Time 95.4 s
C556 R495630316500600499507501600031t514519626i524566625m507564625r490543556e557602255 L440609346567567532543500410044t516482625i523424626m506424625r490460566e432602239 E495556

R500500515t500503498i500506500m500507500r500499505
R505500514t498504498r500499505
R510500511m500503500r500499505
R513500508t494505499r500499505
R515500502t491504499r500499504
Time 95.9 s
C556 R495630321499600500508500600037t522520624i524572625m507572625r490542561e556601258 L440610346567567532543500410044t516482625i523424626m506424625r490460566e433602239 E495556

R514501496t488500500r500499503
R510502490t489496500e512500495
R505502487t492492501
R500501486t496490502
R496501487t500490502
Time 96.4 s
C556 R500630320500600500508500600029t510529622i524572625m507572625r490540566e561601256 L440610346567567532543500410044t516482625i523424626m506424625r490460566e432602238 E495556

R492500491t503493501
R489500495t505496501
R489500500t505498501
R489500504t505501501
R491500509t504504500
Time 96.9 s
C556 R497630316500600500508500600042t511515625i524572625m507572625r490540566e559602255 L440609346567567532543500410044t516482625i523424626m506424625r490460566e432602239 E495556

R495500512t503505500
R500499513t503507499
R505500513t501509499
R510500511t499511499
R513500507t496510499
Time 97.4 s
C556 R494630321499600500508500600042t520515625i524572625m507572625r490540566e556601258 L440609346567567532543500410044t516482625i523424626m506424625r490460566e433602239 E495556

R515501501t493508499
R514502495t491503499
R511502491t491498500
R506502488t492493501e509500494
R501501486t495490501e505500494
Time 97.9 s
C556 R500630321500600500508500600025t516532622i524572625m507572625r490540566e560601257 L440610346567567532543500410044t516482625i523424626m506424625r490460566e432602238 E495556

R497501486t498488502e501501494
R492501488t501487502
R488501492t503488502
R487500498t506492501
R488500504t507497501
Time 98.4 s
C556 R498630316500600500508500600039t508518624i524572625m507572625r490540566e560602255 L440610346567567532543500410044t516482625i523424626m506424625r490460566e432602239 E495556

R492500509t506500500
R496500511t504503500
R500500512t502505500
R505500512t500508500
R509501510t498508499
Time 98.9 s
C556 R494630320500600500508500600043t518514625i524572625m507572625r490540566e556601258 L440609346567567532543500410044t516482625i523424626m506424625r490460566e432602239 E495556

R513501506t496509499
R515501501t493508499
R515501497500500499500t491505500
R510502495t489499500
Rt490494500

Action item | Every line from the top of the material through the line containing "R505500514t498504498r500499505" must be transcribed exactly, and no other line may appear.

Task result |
Time 95.4 s
C556 R495630316500600499507501600031t514519626i524566625m507564625r490543556e557602255 L440609346567567532543500410044t516482625i523424626m506424625r490460566e432602239 E495556

R500500515t500503498i500506500m500507500r500499505
R505500514t498504498r500499505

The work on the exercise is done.